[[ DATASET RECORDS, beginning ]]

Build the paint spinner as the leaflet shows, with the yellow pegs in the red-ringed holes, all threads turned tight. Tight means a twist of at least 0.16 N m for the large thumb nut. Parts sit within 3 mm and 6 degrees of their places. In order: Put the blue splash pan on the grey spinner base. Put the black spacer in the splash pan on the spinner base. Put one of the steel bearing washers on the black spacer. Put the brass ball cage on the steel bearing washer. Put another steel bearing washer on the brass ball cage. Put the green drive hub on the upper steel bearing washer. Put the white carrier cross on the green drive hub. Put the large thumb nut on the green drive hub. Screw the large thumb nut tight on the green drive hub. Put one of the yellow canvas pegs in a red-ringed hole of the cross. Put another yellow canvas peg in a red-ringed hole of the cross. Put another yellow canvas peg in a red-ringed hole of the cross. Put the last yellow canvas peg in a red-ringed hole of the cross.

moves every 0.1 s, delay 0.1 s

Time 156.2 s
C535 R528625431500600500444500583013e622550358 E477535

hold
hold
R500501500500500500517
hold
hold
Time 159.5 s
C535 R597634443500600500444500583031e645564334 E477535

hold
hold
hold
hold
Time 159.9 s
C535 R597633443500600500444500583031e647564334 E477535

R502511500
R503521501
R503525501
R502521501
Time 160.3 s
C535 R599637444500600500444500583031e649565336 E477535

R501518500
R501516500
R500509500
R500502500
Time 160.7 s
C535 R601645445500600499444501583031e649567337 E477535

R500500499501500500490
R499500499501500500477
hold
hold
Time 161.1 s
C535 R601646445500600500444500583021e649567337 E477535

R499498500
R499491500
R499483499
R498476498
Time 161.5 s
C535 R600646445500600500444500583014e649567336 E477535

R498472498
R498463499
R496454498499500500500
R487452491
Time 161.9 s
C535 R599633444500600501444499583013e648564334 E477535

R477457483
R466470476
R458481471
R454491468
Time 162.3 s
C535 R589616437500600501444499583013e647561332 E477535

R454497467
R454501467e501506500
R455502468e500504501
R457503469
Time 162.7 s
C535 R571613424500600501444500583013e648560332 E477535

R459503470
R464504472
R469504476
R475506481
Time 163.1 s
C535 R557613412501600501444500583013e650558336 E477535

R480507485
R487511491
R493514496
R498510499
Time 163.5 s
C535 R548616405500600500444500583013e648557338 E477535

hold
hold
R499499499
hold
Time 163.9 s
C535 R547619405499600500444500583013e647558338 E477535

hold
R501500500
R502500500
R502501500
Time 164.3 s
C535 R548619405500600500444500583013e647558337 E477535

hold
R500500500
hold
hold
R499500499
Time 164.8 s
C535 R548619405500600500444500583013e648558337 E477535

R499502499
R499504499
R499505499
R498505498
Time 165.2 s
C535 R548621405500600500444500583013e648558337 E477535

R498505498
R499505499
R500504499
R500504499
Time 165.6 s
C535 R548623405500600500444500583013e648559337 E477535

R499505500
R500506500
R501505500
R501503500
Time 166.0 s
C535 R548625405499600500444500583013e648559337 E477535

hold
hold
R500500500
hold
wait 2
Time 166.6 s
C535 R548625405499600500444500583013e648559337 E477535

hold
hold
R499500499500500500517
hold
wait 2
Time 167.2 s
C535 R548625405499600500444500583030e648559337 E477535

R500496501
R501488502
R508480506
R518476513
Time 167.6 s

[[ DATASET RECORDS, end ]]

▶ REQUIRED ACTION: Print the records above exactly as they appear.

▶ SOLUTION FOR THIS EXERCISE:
Build the paint spinner as the leaflet shows, with the yellow pegs in the red-ringed holes, all threads turned tight. Tight means a twist of at least 0.16 N m for the large thumb nut. Parts sit within 3 mm and 6 degrees of their places. In order: Put the blue splash pan on the grey spinner base. Put the black spacer in the splash pan on the spinner base. Put one of the steel bearing washers on the black spacer. Put the brass ball cage on the steel bearing washer. Put another steel bearing washer on the brass ball cage. Put the green drive hub on the upper steel bearing washer. Put the white carrier cross on the green drive hub. Put the large thumb nut on the green drive hub. Screw the large thumb nut tight on the green drive hub. Put one of the yellow canvas pegs in a red-ringed hole of the cross. Put another yellow canvas peg in a red-ringed hole of the cross. Put another yellow canvas peg in a red-ringed hole of the cross. Put the last yellow canvas peg in a red-ringed hole of the cross.

moves every 0.1 s, delay 0.1 s

Time 156.2 s
C535 R528625431500600500444500583013e622550358 E477535

hold
hold
R500501500500500500517
hold
hold
Time 159.5 s
C535 R597634443500600500444500583031e645564334 E477535

hold
hold
hold
hold
Time 159.9 s
C535 R597633443500600500444500583031e647564334 E477535

R502511500
R503521501
R503525501
R502521501
Time 160.3 s
C535 R599637444500600500444500583031e649565336 E477535

R501518500
R501516500
R500509500
R500502500
Time 160.7 s
C535 R601645445500600499444501583031e649567337 E477535

R500500499501500500490
R499500499501500500477
hold
hold
Time 161.1 s
C535 R601646445500600500444500583021e649567337 E477535

R499498500
R499491500
R499483499
R498476498
Time 161.5 s
C535 R600646445500600500444500583014e649567336 E477535

R498472498
R498463499
R496454498499500500500
R487452491
Time 161.9 s
C535 R599633444500600501444499583013e648564334 E477535

R477457483
R466470476
R458481471
R454491468
Time 162.3 s
C535 R589616437500600501444499583013e647561332 E477535

R454497467
R454501467e501506500
R455502468e500504501
R457503469
Time 162.7 s
C535 R571613424500600501444500583013e648560332 E477535

R459503470
R464504472
R469504476
R475506481
Time 163.1 s
C535 R557613412501600501444500583013e650558336 E477535

R480507485
R487511491
R493514496
R498510499
Time 163.5 s
C535 R548616405500600500444500583013e648557338 E477535

hold
hold
R499499499
hold
Time 163.9 s
C535 R547619405499600500444500583013e647558338 E477535

hold
R501500500
R502500500
R502501500
Time 164.3 s
C535 R548619405500600500444500583013e647558337 E477535

hold
R500500500
hold
hold
R499500499
Time 164.8 s
C535 R548619405500600500444500583013e648558337 E477535

R499502499
R499504499
R499505499
R498505498
Time 165.2 s
C535 R548621405500600500444500583013e648558337 E477535

R498505498
R499505499
R500504499
R500504499
Time 165.6 s
C535 R548623405500600500444500583013e648559337 E477535

R499505500
R500506500
R501505500
R501503500
Time 166.0 s
C535 R548625405499600500444500583013e648559337 E477535

hold
hold
R500500500
hold
wait 2
Time 166.6 s
C535 R548625405499600500444500583013e648559337 E477535

hold
hold
R499500499500500500517
hold
wait 2
Time 167.2 s
C535 R548625405499600500444500583030e648559337 E477535

R500496501
R501488502
R508480506
R518476513
Time 167.6 s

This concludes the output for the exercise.